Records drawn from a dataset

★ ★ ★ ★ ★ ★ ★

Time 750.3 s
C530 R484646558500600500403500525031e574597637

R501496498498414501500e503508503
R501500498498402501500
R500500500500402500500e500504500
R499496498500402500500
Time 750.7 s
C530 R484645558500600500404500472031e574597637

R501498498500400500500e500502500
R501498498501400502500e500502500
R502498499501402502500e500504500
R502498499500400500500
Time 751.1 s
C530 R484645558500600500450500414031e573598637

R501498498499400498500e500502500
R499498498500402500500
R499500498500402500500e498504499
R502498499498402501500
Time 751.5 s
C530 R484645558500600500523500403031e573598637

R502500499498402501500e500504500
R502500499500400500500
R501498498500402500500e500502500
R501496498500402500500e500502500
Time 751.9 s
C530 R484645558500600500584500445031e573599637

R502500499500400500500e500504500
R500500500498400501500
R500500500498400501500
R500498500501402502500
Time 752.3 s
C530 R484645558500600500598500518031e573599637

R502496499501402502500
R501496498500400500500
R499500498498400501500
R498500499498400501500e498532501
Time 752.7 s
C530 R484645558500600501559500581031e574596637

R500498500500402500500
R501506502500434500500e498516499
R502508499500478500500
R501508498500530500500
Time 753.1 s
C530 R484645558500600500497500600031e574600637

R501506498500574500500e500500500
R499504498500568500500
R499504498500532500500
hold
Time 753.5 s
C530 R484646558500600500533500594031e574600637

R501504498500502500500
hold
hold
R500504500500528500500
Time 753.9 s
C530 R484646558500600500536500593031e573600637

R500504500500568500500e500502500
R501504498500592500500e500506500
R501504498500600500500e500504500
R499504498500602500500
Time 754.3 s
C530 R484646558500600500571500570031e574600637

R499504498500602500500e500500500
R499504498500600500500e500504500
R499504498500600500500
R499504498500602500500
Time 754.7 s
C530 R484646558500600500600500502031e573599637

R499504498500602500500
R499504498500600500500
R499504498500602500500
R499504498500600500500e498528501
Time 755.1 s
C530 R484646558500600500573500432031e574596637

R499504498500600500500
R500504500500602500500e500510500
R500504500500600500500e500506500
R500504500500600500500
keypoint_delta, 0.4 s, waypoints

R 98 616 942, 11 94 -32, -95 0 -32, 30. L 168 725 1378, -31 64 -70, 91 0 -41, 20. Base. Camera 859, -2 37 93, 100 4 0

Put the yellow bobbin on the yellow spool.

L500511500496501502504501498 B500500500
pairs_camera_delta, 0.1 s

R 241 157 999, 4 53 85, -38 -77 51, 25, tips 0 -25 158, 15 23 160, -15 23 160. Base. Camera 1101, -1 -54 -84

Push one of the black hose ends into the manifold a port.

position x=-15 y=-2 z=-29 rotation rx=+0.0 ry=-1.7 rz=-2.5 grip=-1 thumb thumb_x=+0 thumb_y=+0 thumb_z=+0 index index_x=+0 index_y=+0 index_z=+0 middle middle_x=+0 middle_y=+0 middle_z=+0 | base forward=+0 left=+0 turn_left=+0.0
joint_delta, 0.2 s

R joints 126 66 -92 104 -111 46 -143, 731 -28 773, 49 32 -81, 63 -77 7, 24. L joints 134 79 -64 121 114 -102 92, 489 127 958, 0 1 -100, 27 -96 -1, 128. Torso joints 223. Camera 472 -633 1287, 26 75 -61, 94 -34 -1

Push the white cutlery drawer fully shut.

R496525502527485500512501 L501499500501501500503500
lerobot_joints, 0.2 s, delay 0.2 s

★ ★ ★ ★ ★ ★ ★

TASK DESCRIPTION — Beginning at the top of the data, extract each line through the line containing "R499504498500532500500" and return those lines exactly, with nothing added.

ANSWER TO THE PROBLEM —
Time 750.3 s
C530 R484646558500600500403500525031e574597637

R501496498498414501500e503508503
R501500498498402501500
R500500500500402500500e500504500
R499496498500402500500
Time 750.7 s
C530 R484645558500600500404500472031e574597637

R501498498500400500500e500502500
R501498498501400502500e500502500
R502498499501402502500e500504500
R502498499500400500500
Time 751.1 s
C530 R484645558500600500450500414031e573598637

R501498498499400498500e500502500
R499498498500402500500
R499500498500402500500e498504499
R502498499498402501500
Time 751.5 s
C530 R484645558500600500523500403031e573598637

R502500499498402501500e500504500
R502500499500400500500
R501498498500402500500e500502500
R501496498500402500500e500502500
Time 751.9 s
C530 R484645558500600500584500445031e573599637

R502500499500400500500e500504500
R500500500498400501500
R500500500498400501500
R500498500501402502500
Time 752.3 s
C530 R484645558500600500598500518031e573599637

R502496499501402502500
R501496498500400500500
R499500498498400501500
R498500499498400501500e498532501
Time 752.7 s
C530 R484645558500600501559500581031e574596637

R500498500500402500500
R501506502500434500500e498516499
R502508499500478500500
R501508498500530500500
Time 753.1 s
C530 R484645558500600500497500600031e574600637

R501506498500574500500e500500500
R499504498500568500500
R499504498500532500500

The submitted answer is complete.